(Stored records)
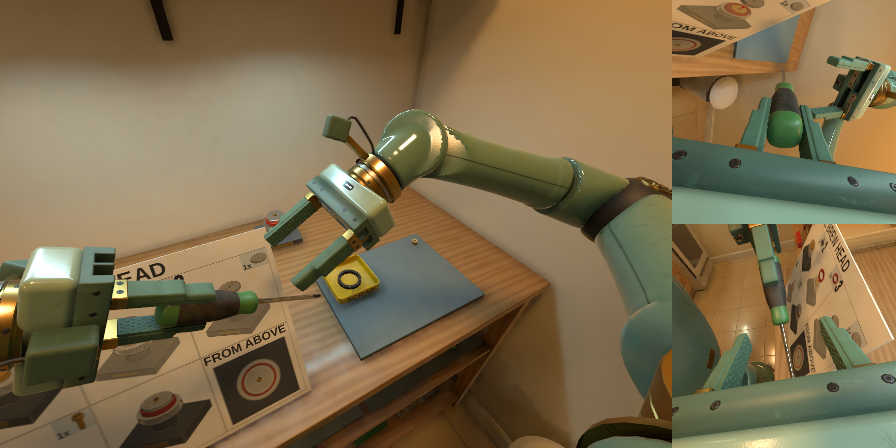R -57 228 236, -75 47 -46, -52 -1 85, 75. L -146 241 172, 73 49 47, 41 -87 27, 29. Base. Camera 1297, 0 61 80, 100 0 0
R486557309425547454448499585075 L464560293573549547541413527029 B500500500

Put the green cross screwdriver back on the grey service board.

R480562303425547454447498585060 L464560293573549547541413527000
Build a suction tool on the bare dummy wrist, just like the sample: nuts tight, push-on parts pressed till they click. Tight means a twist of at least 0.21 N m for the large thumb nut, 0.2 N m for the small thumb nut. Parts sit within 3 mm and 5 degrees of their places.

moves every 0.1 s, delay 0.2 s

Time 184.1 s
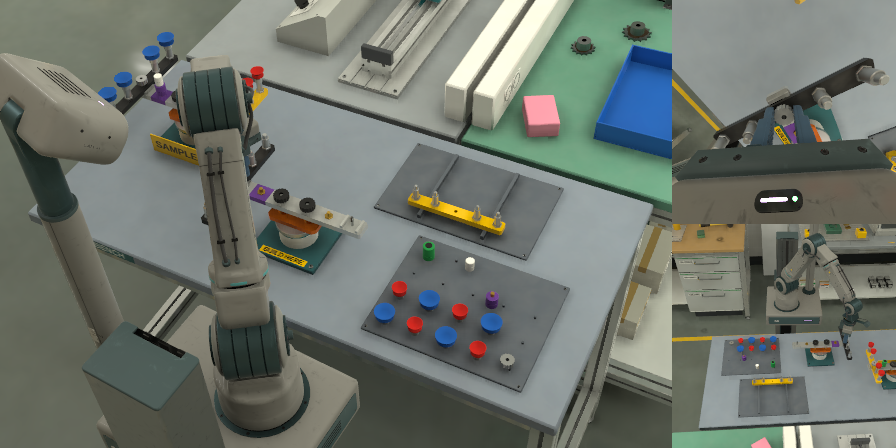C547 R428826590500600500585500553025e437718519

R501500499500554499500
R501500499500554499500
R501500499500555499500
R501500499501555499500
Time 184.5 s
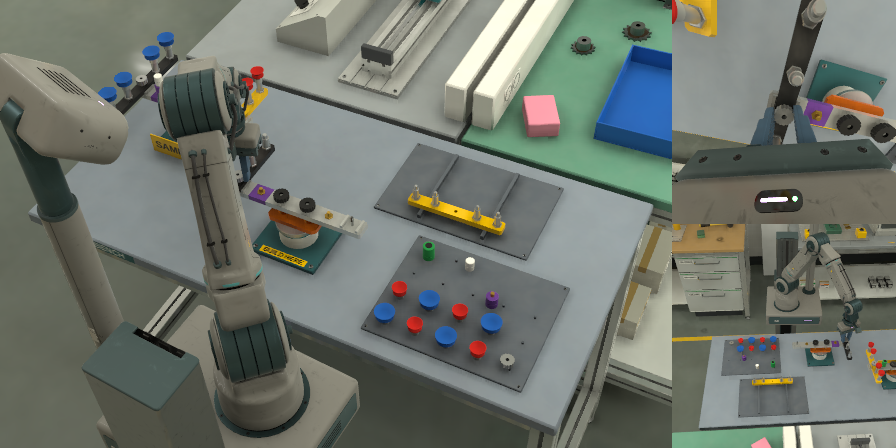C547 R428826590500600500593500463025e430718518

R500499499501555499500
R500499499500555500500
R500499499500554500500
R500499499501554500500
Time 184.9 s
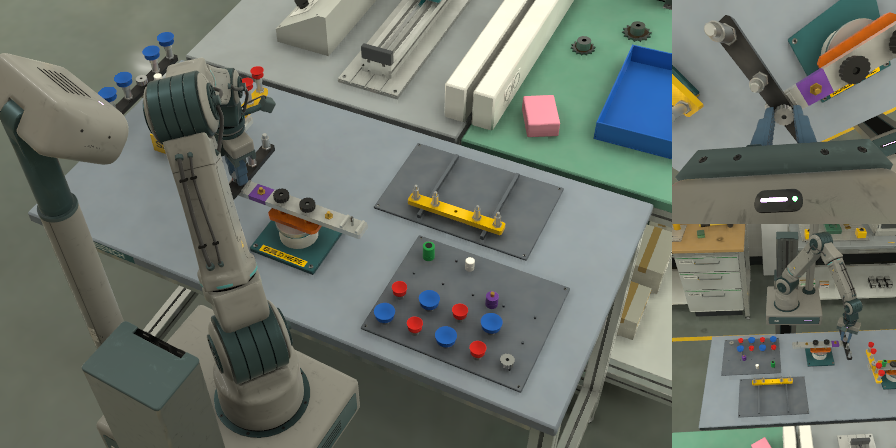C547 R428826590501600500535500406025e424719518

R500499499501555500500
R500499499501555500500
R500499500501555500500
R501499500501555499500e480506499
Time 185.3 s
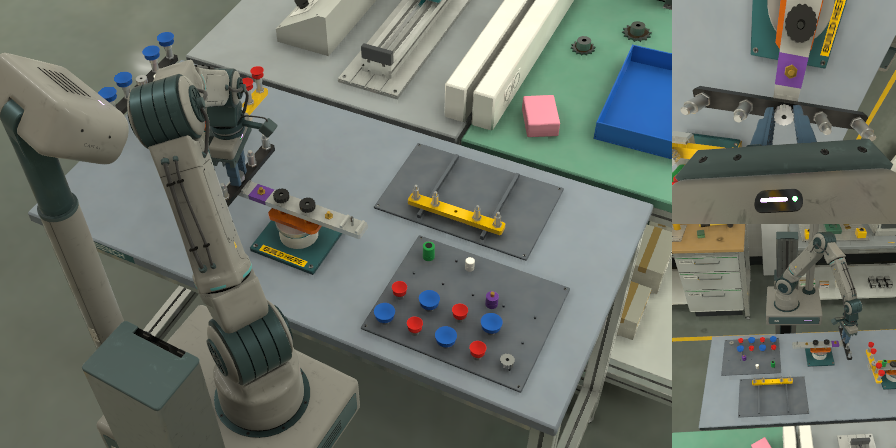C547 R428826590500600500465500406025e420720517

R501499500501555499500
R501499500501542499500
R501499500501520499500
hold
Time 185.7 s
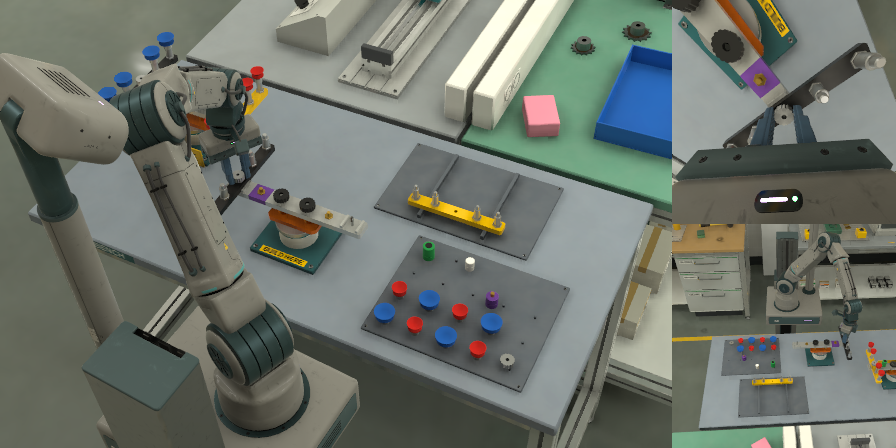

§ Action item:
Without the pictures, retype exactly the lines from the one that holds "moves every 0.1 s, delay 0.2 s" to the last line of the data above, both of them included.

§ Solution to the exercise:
moves every 0.1 s, delay 0.2 s

Time 184.1 s
C547 R428826590500600500585500553025e437718519

R501500499500554499500
R501500499500554499500
R501500499500555499500
R501500499501555499500
Time 184.5 s
C547 R428826590500600500593500463025e430718518

R500499499501555499500
R500499499500555500500
R500499499500554500500
R500499499501554500500
Time 184.9 s
C547 R428826590501600500535500406025e424719518

R500499499501555500500
R500499499501555500500
R500499500501555500500
R501499500501555499500e480506499
Time 185.3 s
C547 R428826590500600500465500406025e420720517

R501499500501555499500
R501499500501542499500
R501499500501520499500
hold
Time 185.7 s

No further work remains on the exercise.